When dreams come true
Dreams come true.
That is an attribute of dreams.
It is a fact that if there is a fire burning brightly inside,
it will draw all the support required to make that dream come true.
If you then plan right and work as per plan,
dreams come true even faster.
In the last few days I have received a number
of letters from young people who have done
well in their twelfth standard exams and hope
to join a professional course;
some who are fresh graduates who have landed dream jobs,
whether with IT companies or as fine art teacher
in a public school.
Whatever the content,
the mood is always one of exhilaration.
It made me smile, reading the letters.
And then I wondered:
Are the young prepared
for the work of stoking and nurturing
of the fire that burns brightly today?
Are they aware of the temptations that can take them
so far from their dreams that they do not remember
what set them on that course in the first place?
Do our classes in history prepare them?
Do our sessions in 'value education' prepare them?
Do our discussions in literature prepare them?
History is the only subject taught that is relevant to life.
Yet, it is taught so badly and made so removed from
their lives that students wonder why it is taught at all.
I am reminded of a song in Hindi, translated reads,
"Porus fought Alexander, so pray,
what has that to do with me?"
We can use history to understand how life works.
Dreams are really values.
To dream of joining the medical or the teaching profession,
at any rank,
is to state that you want to serve.
To dream of being an engineer is to state that
you want to make living easy; to dream of using
computers is to find ways to take away the drudge
so that more time is spent in creative processes.

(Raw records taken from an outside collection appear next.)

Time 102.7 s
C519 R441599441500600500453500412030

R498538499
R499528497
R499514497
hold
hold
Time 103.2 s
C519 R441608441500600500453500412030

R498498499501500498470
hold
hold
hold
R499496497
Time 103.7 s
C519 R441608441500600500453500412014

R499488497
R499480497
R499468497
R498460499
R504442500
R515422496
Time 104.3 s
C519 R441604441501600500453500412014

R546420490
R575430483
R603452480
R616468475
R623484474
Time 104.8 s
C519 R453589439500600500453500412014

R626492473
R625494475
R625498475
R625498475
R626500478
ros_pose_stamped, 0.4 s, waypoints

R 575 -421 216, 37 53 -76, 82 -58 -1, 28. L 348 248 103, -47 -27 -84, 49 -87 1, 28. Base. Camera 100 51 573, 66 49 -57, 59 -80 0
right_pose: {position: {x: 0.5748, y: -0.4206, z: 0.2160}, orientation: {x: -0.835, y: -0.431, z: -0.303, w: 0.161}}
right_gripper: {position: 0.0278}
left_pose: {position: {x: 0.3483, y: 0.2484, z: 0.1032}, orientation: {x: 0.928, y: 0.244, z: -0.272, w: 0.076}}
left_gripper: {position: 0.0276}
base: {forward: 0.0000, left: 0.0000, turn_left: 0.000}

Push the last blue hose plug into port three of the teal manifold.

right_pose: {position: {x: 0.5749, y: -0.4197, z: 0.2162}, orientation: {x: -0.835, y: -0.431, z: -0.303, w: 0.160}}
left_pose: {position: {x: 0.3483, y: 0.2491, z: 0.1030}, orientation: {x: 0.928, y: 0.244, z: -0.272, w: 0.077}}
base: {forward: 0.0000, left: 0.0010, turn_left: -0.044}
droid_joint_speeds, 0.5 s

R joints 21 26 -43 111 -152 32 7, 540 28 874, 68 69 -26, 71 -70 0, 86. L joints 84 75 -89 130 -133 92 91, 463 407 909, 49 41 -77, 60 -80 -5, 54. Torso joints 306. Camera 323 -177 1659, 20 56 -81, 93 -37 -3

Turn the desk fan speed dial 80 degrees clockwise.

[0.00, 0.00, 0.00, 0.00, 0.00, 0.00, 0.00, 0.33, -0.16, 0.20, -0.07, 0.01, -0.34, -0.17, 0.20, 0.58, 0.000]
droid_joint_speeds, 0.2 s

For each profession, for each walk of life,
we can make a similar statement.
Making the statement is simple;
living by it is more difficult.
The challenge is not in securing a medical seat;
the challenge is in being a caring doctor.
Contrast this with Balgangadhar Tilak.
He founded a school because he believed that
education was [and is] the answer to India's ills.
Many years later the teachers in his school wanted
a raise in pay.
Tilak offered fifty rupees a month,
a princely sum in those days.
The teachers wanted seventy; their argument was that it
would lend them a status. After many rounds of discussions
Tilak agreed to pay the sum and he made the arrangements for it.
Then he resigned from his own school.
And for that we can thank God,
or his attention shifted to India as a country.
He equated education and freedom
— for him one did not exist without the other.
So in solitary confinement in a jail in the then Burma,
he wrote the Gitarahasya. It was a book that inspired
the Marathas to work towards an independent India.
He returned from Burma to be called 'Lokmanya'
not just the Marathas but by all Indians.
He took the concept of education to a new plane;
that was his life statement.
Everyone knows the story of Ashoka.
When he was most victorious,
life offered a road less taken and he chose to follow that path.
The latter part of his life was his new 'avatar'.
(Today the word avatar has such a vulgar connotation.
It is used in conjunction with Britney Spears — OMG.
Our youth are taught by gossip columns that
coming into a new life consists of changing the
hairstyle or the husband.) Ashoka perhaps paced
the war tent all night weighing his life as it was;
perhaps he saw only mindless repetition of patterns.
They did not appeal to him anymore.
He decided to turn right around and he did.
Life was new again.
He is really Ashoka the great because
he saw the chance that life was offering and took it.
Very rarely do people recognise the chances that are offered by life.
How often we read about the stand a person takes.
Refusing knighthood because he was
aghast by an event — that is what made Tagore.
To willingly and firmly refuse recognition and
fame is possible only when life statement is clear to oneself.
Dignity and divinity of man were Tagore's guiding words.
When he stood by his life statement,
Life took him on.
From being the poet Rabindranath
he went on to become Gurudev.
Long ago, after the first heart transplant,
Dr Christian Barnard was touring India.
He was interviewed on the DoorDarshan.
He was praised for his pioneering work.
It would have been so simple to soak in all those praises.
But his profession was to care for people and
Dr Bernard took caring to new heights when he
genuinely and gently acknowledged the support
and work of his team; care here was for the
mental and emotional well being of his team.
We need to teach history as value education
at its most complex and simple form.
Each of the actions cited above would
have been construed as a wrong move by the world at large.
But the results were contrary.
If only we could teach children such secrets as a science of life!
To come back to the point, dreams are values.
The source of the dream may be an experience,
a book, an event or a role model. It runs its course.
The first is to qualify and then work in the field.
The end is to pass on the knowledge and experience
to the next generation so that they start where you leave off.